For me, as I’m sure for many others, this has meant a romantic reconsideration, even a psychological sexing up, of my immediate environment.

I live in Stirling, famous for its castle and its Wallace Monument, which sit like Statler and Waldorf on the skyline.

But I also see more clearly now the mountains that hunch like guards around our valley; the medieval walls with their crenels and gun loops that once made for forbidding outskirts but are today a feature of our main drag; the river Forth that runs gently and largely unmolested through our periphery; the historical quirks in our wildly varying architecture; the network of independent bookshops, guitar stores, tattoo parlours and hip cafes that have recently sprung up to bring a teasingly bohemian kink to our ailing centre.

I observe what’s there and the intricate traces of what used to be; how things have been put together over centuries, and why.

I’d been thinking about this, about place, for a while before that magazine arrived.

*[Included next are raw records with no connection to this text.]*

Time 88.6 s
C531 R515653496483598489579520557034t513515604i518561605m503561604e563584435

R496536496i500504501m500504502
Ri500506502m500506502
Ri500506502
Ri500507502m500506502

Questions of identity, origin and belonging have in recent years smashed through the democratic surface like one of Dune’s giant sand worms, and with the same destructive ferocity.

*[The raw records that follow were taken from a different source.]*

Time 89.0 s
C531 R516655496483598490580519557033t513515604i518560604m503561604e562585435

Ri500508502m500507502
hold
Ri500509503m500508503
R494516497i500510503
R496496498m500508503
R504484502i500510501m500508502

The Brexit and Scottish independence referendums had forced us to confront who we are and who we are not long before Covid erected its dividing walls.

But it was easy in the zip and whirl of normal times to miss what’s around us.

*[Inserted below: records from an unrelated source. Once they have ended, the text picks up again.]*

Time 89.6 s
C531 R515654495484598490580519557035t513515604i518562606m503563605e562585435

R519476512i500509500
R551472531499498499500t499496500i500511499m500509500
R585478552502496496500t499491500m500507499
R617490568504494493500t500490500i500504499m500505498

Place was a one-dimensional film lot as we dashed damp and jangling and just about primped from home to train to morning crisis meeting to afternoon post-mortem and one-on-one appraisal to gloomy after-work alcoholic settler to train and back, finally, to a front door vaguely visible in the evening pall.

And repeat.

We know how all this can press down on us, stripping us of inner peace and contentment, ruining relationships and concentration, infecting us with anxiety and depression and self-loathing, rasping away at our humanity and tolerance.

Yet on and on it seemed to go, a moving walkway with no exit until the track ran out, and we’d plummet off the edge.

Then suddenly, this pause. The Covid virus, with its tragedies and frustrations, has done terrible damage and broken many hearts.

But also, for a period – and, who knows, perhaps for longer than that – it has quieted the shrieking dib-dabs caused by the commute and office politics, the harsh strip-lighting and crap coffee and absence of privacy, the daily hurtle of always having to get somewhere and then get somewhere else and then somewhere else again.

The chance to find our sense of place again has been unexpected, and it has been beautiful.